1976 USAMO Problems/Problem 4


If the sum of the lengths of the six edges of a trirectangular tetrahedron $PABC$ (i.e., $\angle APB=\angle BPC=\angle CPA=90^o$) is $S$, determine its maximum volume.


Let the side lengths of $AP$, $BP$, and $CP$ be $a$, $b$, and $c$, respectively. Therefore $S=a+b+c+\sqrt{a^2+b^2}+\sqrt{b^2+c^2}+\sqrt{c^2+a^2}$. Let the volume of the tetrahedron be $V$. Therefore $V=\frac{abc}{6}$.
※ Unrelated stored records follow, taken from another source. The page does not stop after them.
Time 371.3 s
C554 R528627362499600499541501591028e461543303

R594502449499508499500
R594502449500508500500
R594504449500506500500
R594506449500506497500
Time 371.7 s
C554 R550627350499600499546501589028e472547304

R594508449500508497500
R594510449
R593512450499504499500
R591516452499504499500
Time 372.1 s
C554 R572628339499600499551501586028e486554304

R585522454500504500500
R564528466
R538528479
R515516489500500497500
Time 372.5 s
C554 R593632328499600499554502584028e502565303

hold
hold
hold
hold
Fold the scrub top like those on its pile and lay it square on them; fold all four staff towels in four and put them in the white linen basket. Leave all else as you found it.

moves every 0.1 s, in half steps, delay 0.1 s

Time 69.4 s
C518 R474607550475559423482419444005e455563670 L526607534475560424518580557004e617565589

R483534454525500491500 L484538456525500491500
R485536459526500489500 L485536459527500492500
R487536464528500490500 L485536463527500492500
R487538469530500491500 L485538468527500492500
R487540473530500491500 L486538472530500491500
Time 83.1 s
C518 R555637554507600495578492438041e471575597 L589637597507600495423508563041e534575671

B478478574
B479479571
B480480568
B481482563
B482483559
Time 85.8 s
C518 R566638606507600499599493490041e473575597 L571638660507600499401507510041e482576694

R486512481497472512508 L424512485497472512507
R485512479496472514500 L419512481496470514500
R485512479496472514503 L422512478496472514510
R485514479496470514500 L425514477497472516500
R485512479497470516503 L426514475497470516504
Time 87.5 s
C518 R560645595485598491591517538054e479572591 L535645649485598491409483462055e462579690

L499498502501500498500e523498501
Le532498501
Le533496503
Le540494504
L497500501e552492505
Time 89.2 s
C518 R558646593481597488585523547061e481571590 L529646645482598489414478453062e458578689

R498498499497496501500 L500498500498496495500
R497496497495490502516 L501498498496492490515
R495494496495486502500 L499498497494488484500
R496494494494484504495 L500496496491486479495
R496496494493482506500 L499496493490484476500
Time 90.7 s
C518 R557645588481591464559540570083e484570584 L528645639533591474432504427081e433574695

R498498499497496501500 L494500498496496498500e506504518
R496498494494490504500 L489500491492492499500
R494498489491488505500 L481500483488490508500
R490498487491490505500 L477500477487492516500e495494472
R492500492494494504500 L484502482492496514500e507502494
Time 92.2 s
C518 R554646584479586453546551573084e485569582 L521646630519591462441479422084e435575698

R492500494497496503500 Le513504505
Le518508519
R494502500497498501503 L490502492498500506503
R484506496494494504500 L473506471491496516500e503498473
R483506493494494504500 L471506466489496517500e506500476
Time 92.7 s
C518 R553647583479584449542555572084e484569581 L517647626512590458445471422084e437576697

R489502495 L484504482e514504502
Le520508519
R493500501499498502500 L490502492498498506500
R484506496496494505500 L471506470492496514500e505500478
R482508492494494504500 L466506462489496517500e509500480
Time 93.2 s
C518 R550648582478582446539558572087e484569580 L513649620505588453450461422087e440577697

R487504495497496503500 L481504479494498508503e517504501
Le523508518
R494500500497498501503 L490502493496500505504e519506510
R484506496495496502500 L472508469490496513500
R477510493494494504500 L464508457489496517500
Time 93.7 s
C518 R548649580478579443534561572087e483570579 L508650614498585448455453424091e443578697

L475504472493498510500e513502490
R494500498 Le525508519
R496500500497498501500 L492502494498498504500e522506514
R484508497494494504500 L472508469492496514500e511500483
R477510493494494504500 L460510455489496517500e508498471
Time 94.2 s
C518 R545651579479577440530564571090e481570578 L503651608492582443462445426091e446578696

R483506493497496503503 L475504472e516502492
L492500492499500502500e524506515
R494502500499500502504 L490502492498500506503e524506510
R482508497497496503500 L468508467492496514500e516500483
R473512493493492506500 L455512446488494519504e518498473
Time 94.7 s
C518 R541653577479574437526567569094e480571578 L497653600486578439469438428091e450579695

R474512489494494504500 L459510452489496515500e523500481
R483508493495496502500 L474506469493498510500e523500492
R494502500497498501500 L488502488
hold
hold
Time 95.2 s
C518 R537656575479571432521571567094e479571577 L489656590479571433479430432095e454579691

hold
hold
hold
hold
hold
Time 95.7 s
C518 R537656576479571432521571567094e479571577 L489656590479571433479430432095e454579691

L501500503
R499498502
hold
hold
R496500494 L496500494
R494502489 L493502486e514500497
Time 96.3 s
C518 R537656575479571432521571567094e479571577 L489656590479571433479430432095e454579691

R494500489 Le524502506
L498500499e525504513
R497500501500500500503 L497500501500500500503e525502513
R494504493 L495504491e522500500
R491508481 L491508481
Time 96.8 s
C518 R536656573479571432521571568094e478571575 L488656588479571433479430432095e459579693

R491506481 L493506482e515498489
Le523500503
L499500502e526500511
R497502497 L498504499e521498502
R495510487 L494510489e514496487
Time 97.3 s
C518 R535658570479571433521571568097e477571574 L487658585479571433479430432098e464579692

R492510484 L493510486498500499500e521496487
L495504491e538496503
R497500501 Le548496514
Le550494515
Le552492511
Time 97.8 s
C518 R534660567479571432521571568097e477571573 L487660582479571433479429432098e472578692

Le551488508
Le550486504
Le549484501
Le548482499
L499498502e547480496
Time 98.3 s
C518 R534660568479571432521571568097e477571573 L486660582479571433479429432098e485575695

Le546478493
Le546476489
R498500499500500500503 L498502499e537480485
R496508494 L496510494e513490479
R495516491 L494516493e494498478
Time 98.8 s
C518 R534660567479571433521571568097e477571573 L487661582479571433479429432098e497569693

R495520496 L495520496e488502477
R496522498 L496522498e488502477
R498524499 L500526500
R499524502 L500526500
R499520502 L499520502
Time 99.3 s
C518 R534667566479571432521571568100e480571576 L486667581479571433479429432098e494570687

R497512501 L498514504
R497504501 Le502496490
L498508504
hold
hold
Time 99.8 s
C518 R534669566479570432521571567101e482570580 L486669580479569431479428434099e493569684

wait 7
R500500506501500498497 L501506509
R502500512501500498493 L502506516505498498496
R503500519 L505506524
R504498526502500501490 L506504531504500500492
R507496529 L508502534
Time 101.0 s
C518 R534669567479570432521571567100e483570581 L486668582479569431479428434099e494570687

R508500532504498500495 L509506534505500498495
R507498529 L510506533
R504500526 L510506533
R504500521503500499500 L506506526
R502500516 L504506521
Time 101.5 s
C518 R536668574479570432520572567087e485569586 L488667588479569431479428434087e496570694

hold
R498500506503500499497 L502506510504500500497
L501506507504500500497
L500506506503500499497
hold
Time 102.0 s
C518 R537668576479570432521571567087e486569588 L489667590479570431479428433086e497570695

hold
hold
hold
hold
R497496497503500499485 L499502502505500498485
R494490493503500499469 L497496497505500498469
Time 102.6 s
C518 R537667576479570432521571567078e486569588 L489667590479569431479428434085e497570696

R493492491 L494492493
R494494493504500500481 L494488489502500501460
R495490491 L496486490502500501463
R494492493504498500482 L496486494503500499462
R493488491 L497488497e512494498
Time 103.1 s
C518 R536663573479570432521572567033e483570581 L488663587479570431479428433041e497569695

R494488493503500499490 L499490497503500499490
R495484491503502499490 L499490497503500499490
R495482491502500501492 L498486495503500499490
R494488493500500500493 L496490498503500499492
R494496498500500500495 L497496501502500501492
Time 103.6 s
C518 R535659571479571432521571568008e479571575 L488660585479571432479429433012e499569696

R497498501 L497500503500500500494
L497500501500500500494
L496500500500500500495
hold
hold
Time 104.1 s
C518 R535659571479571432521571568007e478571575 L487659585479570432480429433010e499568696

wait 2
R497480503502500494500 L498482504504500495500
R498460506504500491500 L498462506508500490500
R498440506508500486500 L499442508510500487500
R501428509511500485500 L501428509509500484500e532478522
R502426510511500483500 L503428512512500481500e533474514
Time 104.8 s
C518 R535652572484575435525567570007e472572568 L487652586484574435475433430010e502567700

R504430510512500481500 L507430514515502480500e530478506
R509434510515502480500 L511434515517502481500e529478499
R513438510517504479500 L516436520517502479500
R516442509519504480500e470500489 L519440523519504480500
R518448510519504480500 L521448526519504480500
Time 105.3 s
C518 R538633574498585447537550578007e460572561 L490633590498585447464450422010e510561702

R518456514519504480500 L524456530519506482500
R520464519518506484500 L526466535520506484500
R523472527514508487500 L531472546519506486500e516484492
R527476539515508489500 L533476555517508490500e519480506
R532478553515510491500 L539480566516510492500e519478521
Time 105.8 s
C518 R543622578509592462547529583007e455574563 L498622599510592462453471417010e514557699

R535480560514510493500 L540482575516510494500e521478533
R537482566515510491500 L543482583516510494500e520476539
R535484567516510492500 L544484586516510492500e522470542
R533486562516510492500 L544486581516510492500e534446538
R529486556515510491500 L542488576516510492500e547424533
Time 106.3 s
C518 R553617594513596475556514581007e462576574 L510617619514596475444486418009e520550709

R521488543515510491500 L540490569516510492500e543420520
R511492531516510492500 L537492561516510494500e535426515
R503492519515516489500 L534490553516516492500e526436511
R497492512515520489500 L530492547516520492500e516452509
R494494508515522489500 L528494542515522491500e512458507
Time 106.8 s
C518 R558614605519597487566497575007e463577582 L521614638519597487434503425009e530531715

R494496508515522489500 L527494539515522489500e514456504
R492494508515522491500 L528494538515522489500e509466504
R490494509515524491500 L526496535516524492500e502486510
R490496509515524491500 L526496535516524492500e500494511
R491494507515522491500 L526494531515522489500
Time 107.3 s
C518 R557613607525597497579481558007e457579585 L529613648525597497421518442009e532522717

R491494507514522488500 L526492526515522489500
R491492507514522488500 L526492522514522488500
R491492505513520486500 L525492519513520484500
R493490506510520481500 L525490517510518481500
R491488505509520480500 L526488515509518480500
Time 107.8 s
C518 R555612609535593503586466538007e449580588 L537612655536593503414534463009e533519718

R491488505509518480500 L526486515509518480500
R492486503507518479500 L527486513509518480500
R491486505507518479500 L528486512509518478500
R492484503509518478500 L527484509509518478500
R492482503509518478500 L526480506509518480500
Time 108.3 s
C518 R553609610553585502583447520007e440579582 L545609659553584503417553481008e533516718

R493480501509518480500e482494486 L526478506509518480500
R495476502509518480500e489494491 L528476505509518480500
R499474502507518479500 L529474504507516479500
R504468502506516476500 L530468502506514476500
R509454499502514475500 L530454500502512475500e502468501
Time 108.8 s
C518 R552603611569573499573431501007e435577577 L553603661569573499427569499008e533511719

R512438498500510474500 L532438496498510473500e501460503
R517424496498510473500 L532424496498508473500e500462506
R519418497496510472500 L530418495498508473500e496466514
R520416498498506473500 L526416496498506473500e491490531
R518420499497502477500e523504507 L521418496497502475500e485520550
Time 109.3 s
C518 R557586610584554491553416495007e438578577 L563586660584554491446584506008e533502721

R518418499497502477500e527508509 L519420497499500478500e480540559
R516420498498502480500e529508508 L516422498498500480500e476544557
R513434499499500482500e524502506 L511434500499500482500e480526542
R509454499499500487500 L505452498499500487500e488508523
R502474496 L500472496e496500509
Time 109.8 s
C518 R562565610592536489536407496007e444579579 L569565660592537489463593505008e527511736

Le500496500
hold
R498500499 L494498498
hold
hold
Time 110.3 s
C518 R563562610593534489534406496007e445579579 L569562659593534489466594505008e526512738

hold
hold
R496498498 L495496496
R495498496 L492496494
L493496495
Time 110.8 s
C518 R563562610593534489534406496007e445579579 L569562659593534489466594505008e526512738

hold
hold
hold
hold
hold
Note that $(a-b)^2\geq 0$ implies $\frac{a^2-2ab+b^2}{2}\geq 0$, which means $\frac{a^2+b^2}{2}\geq ab$, which implies $a^2+b^2\geq ab+\frac{a^2+b^2}{2}$, which means $a^2+b^2\geq \frac{(a+b)^2}{2}$, which implies $\sqrt{a^2+b^2}\geq \frac{1}{\sqrt{2}} \cdot (a+b)$. Equality holds only when $a=b$. Therefore

$S\geq a+b+c+\frac{1}{\sqrt{2}} \cdot (a+b)+\frac{1}{\sqrt{2}} \cdot (c+b)+\frac{1}{\sqrt{2}} \cdot (a+c)$


$\frac{a+b+c}{3}\geq \sqrt[3]{abc}$ is true from AM-GM, with equality only when $a=b=c$. So $S\geq (a+b+c)(1+\sqrt{2})\geq 3(1+\sqrt{2})\sqrt[3]{abc}=3(1+\sqrt{2})\sqrt[3]{6V}$. This means that $\frac{S}{3(1+\sqrt{2})}=\frac{S(\sqrt{2}-1)}{3}\geq \sqrt[3]{6V}$, or $6V\leq \frac{S^3(\sqrt{2}-1)^3}{27}$, or $V\leq \frac{S^3(\sqrt{2}-1)^3}{162}$, with equality only when $a=b=c$. Therefore the maximum volume is $\frac{S^3(\sqrt{2}-1)^3}{162}$.

Solution 2

Note that by AM-GM \[S = a + b + c + \sqrt{a^2 + b^2} + \sqrt{b^2 + c^2} + \sqrt{a^2 + c^2} \ge 3\sqrt[3]{abc} + \sqrt{2ab} + \sqrt{2bc} + \sqrt{2ac} \ge 3\sqrt[3]{abc} + 3\sqrt{2}\sqrt[3]{abc},\] so \[\sqrt[3]{abc} \le \frac{S}{3 + 3\sqrt{2}} = \frac{S}{3} \cdot (\sqrt{2} - 1).\] Proceed as before.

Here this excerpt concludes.